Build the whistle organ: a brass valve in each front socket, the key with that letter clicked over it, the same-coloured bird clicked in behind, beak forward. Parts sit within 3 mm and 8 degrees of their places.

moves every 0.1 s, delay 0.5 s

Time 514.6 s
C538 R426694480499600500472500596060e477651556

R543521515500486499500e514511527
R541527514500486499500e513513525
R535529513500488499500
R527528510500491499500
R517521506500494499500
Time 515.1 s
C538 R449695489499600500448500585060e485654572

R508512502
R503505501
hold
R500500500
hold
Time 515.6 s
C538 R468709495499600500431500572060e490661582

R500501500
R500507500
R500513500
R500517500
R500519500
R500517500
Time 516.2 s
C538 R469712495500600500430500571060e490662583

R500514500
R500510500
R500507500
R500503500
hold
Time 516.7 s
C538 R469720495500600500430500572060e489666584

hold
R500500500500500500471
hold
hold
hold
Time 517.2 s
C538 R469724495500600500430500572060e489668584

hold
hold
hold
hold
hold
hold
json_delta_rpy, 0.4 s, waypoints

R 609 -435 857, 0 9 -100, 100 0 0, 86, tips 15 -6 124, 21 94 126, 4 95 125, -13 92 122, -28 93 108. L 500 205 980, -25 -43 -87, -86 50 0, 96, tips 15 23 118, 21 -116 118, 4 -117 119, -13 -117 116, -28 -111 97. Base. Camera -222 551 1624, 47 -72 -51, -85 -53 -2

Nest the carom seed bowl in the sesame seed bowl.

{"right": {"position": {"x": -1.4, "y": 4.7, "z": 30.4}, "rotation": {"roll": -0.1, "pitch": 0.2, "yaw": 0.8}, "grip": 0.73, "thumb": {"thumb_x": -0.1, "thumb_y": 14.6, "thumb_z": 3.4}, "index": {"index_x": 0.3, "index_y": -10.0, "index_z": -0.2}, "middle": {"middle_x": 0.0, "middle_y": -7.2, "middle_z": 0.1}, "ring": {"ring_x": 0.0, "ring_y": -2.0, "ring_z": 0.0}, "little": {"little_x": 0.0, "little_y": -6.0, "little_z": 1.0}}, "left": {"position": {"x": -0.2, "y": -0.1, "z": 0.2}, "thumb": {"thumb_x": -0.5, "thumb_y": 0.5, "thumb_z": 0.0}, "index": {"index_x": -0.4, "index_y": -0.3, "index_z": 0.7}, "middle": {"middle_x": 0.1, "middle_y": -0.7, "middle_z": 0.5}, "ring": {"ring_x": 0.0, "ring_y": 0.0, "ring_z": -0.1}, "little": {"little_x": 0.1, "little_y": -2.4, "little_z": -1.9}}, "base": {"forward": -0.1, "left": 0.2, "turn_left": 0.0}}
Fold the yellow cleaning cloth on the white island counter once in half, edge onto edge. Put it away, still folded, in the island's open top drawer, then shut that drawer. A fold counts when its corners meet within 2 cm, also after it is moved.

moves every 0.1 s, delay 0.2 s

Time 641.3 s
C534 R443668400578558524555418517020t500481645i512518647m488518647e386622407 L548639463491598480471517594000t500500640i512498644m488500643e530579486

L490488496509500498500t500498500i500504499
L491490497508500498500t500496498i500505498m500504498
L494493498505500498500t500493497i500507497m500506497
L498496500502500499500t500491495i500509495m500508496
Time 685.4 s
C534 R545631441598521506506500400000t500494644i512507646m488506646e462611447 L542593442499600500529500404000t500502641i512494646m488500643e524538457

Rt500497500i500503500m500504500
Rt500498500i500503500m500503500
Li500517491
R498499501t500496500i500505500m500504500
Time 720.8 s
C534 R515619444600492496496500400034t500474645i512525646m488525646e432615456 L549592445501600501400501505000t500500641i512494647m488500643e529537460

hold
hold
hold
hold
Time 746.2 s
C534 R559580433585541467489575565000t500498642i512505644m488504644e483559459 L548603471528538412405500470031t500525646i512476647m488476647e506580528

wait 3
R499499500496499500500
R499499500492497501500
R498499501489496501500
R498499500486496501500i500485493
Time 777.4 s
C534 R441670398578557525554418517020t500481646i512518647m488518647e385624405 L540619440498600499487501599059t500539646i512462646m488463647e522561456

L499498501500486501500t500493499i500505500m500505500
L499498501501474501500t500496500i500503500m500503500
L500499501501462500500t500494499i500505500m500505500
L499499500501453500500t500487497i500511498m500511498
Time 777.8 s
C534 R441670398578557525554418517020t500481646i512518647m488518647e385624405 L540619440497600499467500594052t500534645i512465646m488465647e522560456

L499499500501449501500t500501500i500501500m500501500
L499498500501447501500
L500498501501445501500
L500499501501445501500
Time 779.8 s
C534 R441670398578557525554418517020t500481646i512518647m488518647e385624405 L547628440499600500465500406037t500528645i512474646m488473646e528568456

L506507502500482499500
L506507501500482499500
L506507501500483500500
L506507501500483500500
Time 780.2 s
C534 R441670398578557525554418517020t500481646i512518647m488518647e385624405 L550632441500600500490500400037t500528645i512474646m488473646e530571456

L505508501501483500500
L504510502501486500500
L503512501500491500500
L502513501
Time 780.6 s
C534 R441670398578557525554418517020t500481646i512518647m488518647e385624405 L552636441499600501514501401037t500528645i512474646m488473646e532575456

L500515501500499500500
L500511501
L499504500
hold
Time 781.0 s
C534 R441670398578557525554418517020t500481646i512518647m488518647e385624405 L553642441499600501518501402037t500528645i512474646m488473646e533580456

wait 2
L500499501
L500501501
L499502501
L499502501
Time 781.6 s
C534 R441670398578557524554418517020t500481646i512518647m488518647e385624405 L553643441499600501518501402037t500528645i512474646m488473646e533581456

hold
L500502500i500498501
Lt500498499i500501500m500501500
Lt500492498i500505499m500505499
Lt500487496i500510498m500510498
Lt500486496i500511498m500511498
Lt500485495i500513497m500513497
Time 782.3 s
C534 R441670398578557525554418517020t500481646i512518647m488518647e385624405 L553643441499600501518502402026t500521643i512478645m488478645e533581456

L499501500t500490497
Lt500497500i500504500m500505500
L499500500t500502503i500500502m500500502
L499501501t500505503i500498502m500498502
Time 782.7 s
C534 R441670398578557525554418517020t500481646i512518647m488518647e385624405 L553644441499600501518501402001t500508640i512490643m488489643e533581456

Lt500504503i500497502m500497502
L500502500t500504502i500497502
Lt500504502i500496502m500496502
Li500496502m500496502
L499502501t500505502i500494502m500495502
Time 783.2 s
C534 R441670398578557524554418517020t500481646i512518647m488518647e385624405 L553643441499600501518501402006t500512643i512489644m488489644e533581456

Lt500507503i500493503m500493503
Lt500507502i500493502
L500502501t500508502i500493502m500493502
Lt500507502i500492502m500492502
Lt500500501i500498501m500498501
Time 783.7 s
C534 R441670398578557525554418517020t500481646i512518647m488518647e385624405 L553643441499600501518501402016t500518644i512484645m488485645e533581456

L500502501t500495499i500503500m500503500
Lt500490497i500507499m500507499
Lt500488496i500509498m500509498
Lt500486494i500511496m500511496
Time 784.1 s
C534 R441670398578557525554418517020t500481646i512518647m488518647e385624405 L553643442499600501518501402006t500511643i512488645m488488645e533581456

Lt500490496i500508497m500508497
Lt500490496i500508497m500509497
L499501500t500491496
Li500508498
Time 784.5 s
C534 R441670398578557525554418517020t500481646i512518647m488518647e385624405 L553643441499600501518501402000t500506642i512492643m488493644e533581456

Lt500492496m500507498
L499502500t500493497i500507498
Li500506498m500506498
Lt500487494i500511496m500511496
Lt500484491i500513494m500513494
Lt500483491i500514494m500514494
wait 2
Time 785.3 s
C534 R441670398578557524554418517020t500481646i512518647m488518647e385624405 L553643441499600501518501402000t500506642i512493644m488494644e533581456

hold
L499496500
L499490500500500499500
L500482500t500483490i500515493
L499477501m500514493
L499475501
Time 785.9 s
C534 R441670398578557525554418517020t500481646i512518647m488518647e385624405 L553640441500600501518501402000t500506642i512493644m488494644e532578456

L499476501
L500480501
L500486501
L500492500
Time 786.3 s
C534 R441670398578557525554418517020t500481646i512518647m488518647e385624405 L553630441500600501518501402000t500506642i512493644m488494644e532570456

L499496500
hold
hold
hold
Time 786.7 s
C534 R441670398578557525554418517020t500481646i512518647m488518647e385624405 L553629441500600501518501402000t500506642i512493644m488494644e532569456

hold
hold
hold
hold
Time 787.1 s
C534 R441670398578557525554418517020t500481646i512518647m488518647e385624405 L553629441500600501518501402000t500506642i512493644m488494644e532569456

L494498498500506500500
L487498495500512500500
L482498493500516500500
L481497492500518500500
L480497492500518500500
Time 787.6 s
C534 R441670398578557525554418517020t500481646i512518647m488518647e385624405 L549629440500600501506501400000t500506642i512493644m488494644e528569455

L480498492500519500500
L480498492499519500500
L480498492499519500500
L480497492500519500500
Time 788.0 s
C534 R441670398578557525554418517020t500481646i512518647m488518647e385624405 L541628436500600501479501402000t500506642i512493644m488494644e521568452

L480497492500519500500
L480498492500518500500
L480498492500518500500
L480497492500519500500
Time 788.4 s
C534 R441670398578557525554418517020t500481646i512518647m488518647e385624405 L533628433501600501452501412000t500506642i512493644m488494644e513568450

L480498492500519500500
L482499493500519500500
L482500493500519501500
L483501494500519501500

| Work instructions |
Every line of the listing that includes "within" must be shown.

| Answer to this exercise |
Build the whistle organ: a brass valve in each front socket, the key with that letter clicked over it, the same-coloured bird clicked in behind, beak forward. Parts sit within 3 mm and 8 degrees of their places.
Fold the yellow cleaning cloth on the white island counter once in half, edge onto edge. Put it away, still folded, in the island's open top drawer, then shut that drawer. A fold counts when its corners meet within 2 cm, also after it is moved.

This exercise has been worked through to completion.